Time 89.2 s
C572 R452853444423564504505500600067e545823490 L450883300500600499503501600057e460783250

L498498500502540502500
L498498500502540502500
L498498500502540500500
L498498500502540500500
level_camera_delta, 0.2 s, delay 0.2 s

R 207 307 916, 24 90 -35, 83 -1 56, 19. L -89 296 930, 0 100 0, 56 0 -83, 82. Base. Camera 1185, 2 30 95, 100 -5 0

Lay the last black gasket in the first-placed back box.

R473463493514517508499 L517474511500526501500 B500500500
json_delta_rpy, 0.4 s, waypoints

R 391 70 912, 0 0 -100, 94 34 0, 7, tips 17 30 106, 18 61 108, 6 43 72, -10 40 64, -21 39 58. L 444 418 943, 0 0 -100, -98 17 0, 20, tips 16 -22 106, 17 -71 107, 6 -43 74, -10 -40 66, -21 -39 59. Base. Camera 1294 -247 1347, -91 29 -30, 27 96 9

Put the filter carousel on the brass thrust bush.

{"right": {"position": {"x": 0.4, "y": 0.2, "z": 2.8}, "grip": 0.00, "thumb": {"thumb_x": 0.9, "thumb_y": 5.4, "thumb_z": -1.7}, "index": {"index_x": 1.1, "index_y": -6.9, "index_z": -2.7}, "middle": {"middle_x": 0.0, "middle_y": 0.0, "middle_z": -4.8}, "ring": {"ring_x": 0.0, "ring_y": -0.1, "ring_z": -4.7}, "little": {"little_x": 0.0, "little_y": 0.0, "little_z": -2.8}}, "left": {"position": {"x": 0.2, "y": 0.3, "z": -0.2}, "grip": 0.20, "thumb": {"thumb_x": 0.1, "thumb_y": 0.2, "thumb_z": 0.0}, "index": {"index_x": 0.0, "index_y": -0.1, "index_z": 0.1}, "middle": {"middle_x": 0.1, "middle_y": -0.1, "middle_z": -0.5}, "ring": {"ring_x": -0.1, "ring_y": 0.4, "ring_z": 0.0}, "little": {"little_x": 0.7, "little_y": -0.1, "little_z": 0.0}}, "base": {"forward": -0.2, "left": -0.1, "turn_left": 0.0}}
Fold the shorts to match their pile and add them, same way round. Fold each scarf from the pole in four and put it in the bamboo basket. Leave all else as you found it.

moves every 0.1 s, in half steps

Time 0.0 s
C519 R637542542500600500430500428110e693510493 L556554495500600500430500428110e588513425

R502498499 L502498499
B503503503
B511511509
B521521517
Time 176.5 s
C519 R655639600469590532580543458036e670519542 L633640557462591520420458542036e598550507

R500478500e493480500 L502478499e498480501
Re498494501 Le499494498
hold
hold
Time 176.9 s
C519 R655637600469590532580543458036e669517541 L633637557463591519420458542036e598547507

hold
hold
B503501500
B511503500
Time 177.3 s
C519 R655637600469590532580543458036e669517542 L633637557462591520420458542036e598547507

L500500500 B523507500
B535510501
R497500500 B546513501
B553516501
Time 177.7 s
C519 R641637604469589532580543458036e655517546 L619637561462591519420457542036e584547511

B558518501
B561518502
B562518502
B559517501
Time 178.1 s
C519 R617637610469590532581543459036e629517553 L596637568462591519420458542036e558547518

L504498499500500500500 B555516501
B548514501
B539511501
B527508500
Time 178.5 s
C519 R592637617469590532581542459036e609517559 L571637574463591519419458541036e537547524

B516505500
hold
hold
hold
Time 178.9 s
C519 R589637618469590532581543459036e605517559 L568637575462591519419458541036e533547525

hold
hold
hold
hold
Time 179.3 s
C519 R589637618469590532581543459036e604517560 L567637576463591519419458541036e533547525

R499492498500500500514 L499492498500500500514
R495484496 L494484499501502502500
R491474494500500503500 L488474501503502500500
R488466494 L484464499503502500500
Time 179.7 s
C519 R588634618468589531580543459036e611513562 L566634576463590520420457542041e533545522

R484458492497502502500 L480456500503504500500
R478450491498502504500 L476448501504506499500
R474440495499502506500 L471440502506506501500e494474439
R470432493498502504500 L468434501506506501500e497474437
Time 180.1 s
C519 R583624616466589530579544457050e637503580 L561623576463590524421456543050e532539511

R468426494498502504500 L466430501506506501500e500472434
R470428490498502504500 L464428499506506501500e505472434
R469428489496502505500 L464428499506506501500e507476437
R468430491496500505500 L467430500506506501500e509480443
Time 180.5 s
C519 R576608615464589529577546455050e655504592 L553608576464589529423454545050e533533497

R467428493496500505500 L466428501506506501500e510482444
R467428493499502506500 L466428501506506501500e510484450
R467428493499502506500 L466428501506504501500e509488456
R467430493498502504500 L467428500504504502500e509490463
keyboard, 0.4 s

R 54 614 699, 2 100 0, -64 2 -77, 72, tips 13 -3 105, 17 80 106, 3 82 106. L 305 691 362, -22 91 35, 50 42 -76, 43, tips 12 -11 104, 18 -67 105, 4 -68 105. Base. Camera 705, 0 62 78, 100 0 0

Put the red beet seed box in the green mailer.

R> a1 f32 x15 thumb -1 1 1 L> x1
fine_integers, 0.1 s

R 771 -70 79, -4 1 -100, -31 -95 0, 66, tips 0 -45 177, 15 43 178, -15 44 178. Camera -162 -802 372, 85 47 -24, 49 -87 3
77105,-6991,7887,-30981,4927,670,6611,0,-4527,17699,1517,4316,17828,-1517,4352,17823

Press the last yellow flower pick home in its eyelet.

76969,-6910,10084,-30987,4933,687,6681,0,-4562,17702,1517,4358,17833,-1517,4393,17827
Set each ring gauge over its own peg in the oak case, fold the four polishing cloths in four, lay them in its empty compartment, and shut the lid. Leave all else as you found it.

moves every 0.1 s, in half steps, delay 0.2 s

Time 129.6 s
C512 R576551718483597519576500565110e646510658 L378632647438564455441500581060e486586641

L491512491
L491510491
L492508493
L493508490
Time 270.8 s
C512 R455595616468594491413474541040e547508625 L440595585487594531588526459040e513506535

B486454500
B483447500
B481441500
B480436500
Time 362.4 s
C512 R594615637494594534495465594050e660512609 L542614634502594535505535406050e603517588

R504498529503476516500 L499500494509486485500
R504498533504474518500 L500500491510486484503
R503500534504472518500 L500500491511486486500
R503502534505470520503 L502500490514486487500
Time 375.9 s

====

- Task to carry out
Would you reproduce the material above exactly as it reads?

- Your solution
Time 89.2 s
C572 R452853444423564504505500600067e545823490 L450883300500600499503501600057e460783250

L498498500502540502500
L498498500502540502500
L498498500502540500500
L498498500502540500500
level_camera_delta, 0.2 s, delay 0.2 s

R 207 307 916, 24 90 -35, 83 -1 56, 19. L -89 296 930, 0 100 0, 56 0 -83, 82. Base. Camera 1185, 2 30 95, 100 -5 0

Lay the last black gasket in the first-placed back box.

R473463493514517508499 L517474511500526501500 B500500500
json_delta_rpy, 0.4 s, waypoints

R 391 70 912, 0 0 -100, 94 34 0, 7, tips 17 30 106, 18 61 108, 6 43 72, -10 40 64, -21 39 58. L 444 418 943, 0 0 -100, -98 17 0, 20, tips 16 -22 106, 17 -71 107, 6 -43 74, -10 -40 66, -21 -39 59. Base. Camera 1294 -247 1347, -91 29 -30, 27 96 9

Put the filter carousel on the brass thrust bush.

{"right": {"position": {"x": 0.4, "y": 0.2, "z": 2.8}, "grip": 0.00, "thumb": {"thumb_x": 0.9, "thumb_y": 5.4, "thumb_z": -1.7}, "index": {"index_x": 1.1, "index_y": -6.9, "index_z": -2.7}, "middle": {"middle_x": 0.0, "middle_y": 0.0, "middle_z": -4.8}, "ring": {"ring_x": 0.0, "ring_y": -0.1, "ring_z": -4.7}, "little": {"little_x": 0.0, "little_y": 0.0, "little_z": -2.8}}, "left": {"position": {"x": 0.2, "y": 0.3, "z": -0.2}, "grip": 0.20, "thumb": {"thumb_x": 0.1, "thumb_y": 0.2, "thumb_z": 0.0}, "index": {"index_x": 0.0, "index_y": -0.1, "index_z": 0.1}, "middle": {"middle_x": 0.1, "middle_y": -0.1, "middle_z": -0.5}, "ring": {"ring_x": -0.1, "ring_y": 0.4, "ring_z": 0.0}, "little": {"little_x": 0.7, "little_y": -0.1, "little_z": 0.0}}, "base": {"forward": -0.2, "left": -0.1, "turn_left": 0.0}}
Fold the shorts to match their pile and add them, same way round. Fold each scarf from the pole in four and put it in the bamboo basket. Leave all else as you found it.

moves every 0.1 s, in half steps

Time 0.0 s
C519 R637542542500600500430500428110e693510493 L556554495500600500430500428110e588513425

R502498499 L502498499
B503503503
B511511509
B521521517
Time 176.5 s
C519 R655639600469590532580543458036e670519542 L633640557462591520420458542036e598550507

R500478500e493480500 L502478499e498480501
Re498494501 Le499494498
hold
hold
Time 176.9 s
C519 R655637600469590532580543458036e669517541 L633637557463591519420458542036e598547507

hold
hold
B503501500
B511503500
Time 177.3 s
C519 R655637600469590532580543458036e669517542 L633637557462591520420458542036e598547507

L500500500 B523507500
B535510501
R497500500 B546513501
B553516501
Time 177.7 s
C519 R641637604469589532580543458036e655517546 L619637561462591519420457542036e584547511

B558518501
B561518502
B562518502
B559517501
Time 178.1 s
C519 R617637610469590532581543459036e629517553 L596637568462591519420458542036e558547518

L504498499500500500500 B555516501
B548514501
B539511501
B527508500
Time 178.5 s
C519 R592637617469590532581542459036e609517559 L571637574463591519419458541036e537547524

B516505500
hold
hold
hold
Time 178.9 s
C519 R589637618469590532581543459036e605517559 L568637575462591519419458541036e533547525

hold
hold
hold
hold
Time 179.3 s
C519 R589637618469590532581543459036e604517560 L567637576463591519419458541036e533547525

R499492498500500500514 L499492498500500500514
R495484496 L494484499501502502500
R491474494500500503500 L488474501503502500500
R488466494 L484464499503502500500
Time 179.7 s
C519 R588634618468589531580543459036e611513562 L566634576463590520420457542041e533545522

R484458492497502502500 L480456500503504500500
R478450491498502504500 L476448501504506499500
R474440495499502506500 L471440502506506501500e494474439
R470432493498502504500 L468434501506506501500e497474437
Time 180.1 s
C519 R583624616466589530579544457050e637503580 L561623576463590524421456543050e532539511

R468426494498502504500 L466430501506506501500e500472434
R470428490498502504500 L464428499506506501500e505472434
R469428489496502505500 L464428499506506501500e507476437
R468430491496500505500 L467430500506506501500e509480443
Time 180.5 s
C519 R576608615464589529577546455050e655504592 L553608576464589529423454545050e533533497

R467428493496500505500 L466428501506506501500e510482444
R467428493499502506500 L466428501506506501500e510484450
R467428493499502506500 L466428501506504501500e509488456
R467430493498502504500 L467428500504504502500e509490463
keyboard, 0.4 s

R 54 614 699, 2 100 0, -64 2 -77, 72, tips 13 -3 105, 17 80 106, 3 82 106. L 305 691 362, -22 91 35, 50 42 -76, 43, tips 12 -11 104, 18 -67 105, 4 -68 105. Base. Camera 705, 0 62 78, 100 0 0

Put the red beet seed box in the green mailer.

R> a1 f32 x15 thumb -1 1 1 L> x1
fine_integers, 0.1 s

R 771 -70 79, -4 1 -100, -31 -95 0, 66, tips 0 -45 177, 15 43 178, -15 44 178. Camera -162 -802 372, 85 47 -24, 49 -87 3
77105,-6991,7887,-30981,4927,670,6611,0,-4527,17699,1517,4316,17828,-1517,4352,17823

Press the last yellow flower pick home in its eyelet.

76969,-6910,10084,-30987,4933,687,6681,0,-4562,17702,1517,4358,17833,-1517,4393,17827
Set each ring gauge over its own peg in the oak case, fold the four polishing cloths in four, lay them in its empty compartment, and shut the lid. Leave all else as you found it.

moves every 0.1 s, in half steps, delay 0.2 s

Time 129.6 s
C512 R576551718483597519576500565110e646510658 L378632647438564455441500581060e486586641

L491512491
L491510491
L492508493
L493508490
Time 270.8 s
C512 R455595616468594491413474541040e547508625 L440595585487594531588526459040e513506535

B486454500
B483447500
B481441500
B480436500
Time 362.4 s
C512 R594615637494594534495465594050e660512609 L542614634502594535505535406050e603517588

R504498529503476516500 L499500494509486485500
R504498533504474518500 L500500491510486484503
R503500534504472518500 L500500491511486486500
R503502534505470520503 L502500490514486487500
Time 375.9 s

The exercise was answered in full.